General procedure: PdCl2(PPh3)2 (0.1 mmol), P(o-tolyl)3 (0.1 mmol), TFben(0.5 mmol) and indole (1.0 mmol) were transferred into an ovendriedtube (15 mL), which was evacuated and backfilled withN2(5x). DMSO (2 mL), aryl iodide (1.2 mmol), Et3N (1 mmol) andHCO2H (1.5 mmol) were added into the tube via syringe. The reactionmixture was stirred at 70 C for 24 h. After the reaction wascomplete, the mixture was filtrated and extracted with DCM. Thecombined organic layers were washed with H2O and brine, driedover anhydrous Na2SO4, and then concentrated under vacuum.The crude product was purified by column chromatography on silicagel (petroleum ether/ethyl acetate = 20/1) to afford the product.

The basis of chemical reaction formula synthesis, the synthesis route is composed of some specific reactions and combined according to certain logical thinking. We look forward to the emergence of more reaction modes in the future.

In the next few decades, the world population will flourish. As the population grows rapidly and people all over the world use more and more resources, all industries must consider their environmental impact. 628-21-7, name is 1,4-Diiodobutane belongs to iodides-buliding-blocks compound, it is a common compound, a new synthetic route is introduced below. name: 1,4-Diiodobutane

1) Weigh 7.1g of pyrrolidine and 14g of potassium carbonate dissolved in acetone 1000mL, added to the three bottles, the temperature adjusted to 15 C after the slow drop1,4-diiodobutane, 13.4 mL,The whole drop reaction temperature was maintained at 15 C to 20 C,After the completion of heating to 35 C , continue to respond 24h,After the reaction is completed, the reaction solution is directly filtered,The organic solvent was distilled under reduced pressure to give 24.5 g1- (4-iodobutane) pyrrole,The yield (in terms of pyrrolidine) was 97%.

The synthetic route of 628-21-7 has been constantly updated, and we look forward to future research findings.

Electric Literature of 98-61-3, As we all know, there are many different methods for the synthesis of a compound, and people can choose the synthesis method that suits their own laboratory according to the actual situation. 98-61-3 name is 4-Iodobenzenesulfonyl chloride, This compound is widely used in many fields, so it is necessary to find a new synthetic route. The downstream synthesis method of this compound is introduced below.

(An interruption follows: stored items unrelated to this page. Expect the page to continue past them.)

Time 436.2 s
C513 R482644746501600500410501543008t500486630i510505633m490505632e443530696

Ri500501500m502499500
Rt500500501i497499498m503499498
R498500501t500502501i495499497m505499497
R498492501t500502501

General procedure: To a 25-mL oven-dried Schlenk tube, arenesulfonyl chloride (1.5-2 mmol), furan derivative (1 mmol), Li2CO3 (0.222 g, 3 mmol), 1,4-dioxane (2 mL) and PdCl2(MeCN)2 (12.9 mg, 0.05 mmol) were added successively. The mixture was evacuated by vacuum-argon cycles (5 ×) and stirred at 140 C (oil bath temperature) for 20-72 h (see tables and schemes). After cooling the reaction at r.t. and concentration, the crude mixture was purified by column chromatography (silica gel) to afford the C5-arylated furans.

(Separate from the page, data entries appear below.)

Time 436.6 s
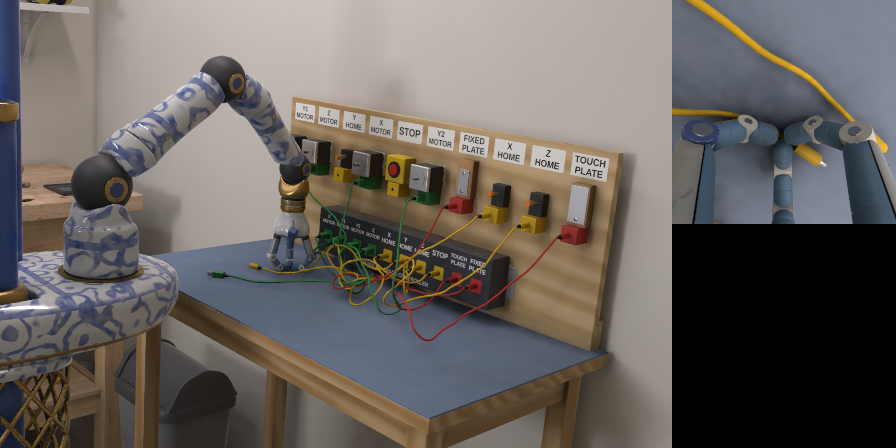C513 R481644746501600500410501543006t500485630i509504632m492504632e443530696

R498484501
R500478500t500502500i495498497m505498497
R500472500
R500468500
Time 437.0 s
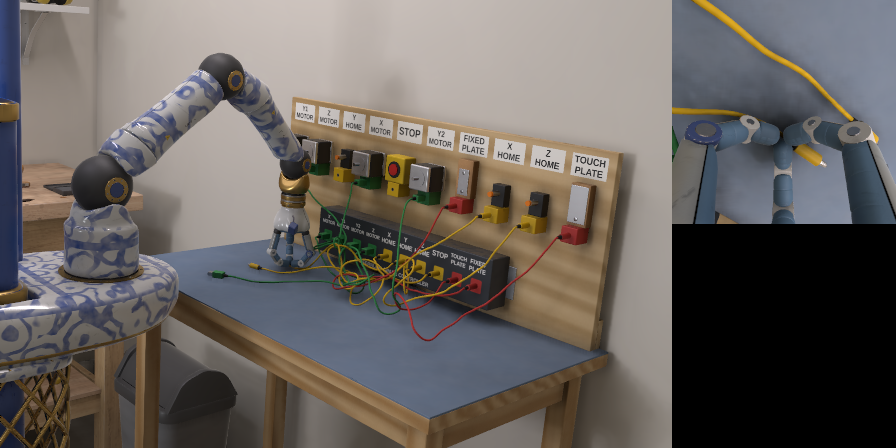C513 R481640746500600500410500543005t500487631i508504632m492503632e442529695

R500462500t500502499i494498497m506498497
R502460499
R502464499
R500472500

At the same time, in my other blogs, there are other synthetic methods of this type of compound, 4-Iodobenzenesulfonyl chloride, and friends who are interested can also refer to it.

Application of 77317-55-6, Each compound has different characteristics, and only by selecting the characteristics of the compound suitable for a specific situation can the compound be applied on a large scale. 77317-55-6, name is Methyl 2-amino-5-iodobenzoate, This compound has unique chemical properties. The synthetic route is as follows.

b) (2-Amino-5-iodo-phenyl)-methanol; Intermediate 17a (14.00 g) was dissolved in dry THF (50 ml_) and 1M diisobutylaluminium hydride in THF (165 ml_) was added dropwise to this solution at -30C. The solution was then stirred at -150C for 1 h. To this mixture MeOH (50 mL) was added portionwise maintaining the temperature of the solution below -5C. The resulting mixture was then at -15C for 18 h. The formed solid was filtered off and washed with MeOH. The organic phase was dried and the solvent was evaporated in vacuo. The residue was purified by flash chromatography (silica gel, 1-5% methanol in dichloromethane) to give the title compound (9.70 g); ESMS m/z 249.9 [M+H]+.

The chemical industry reduces the impact on the environment during synthesis Methyl 2-amino-5-iodobenzoate. I believe this compound will play a more active role in future production and life.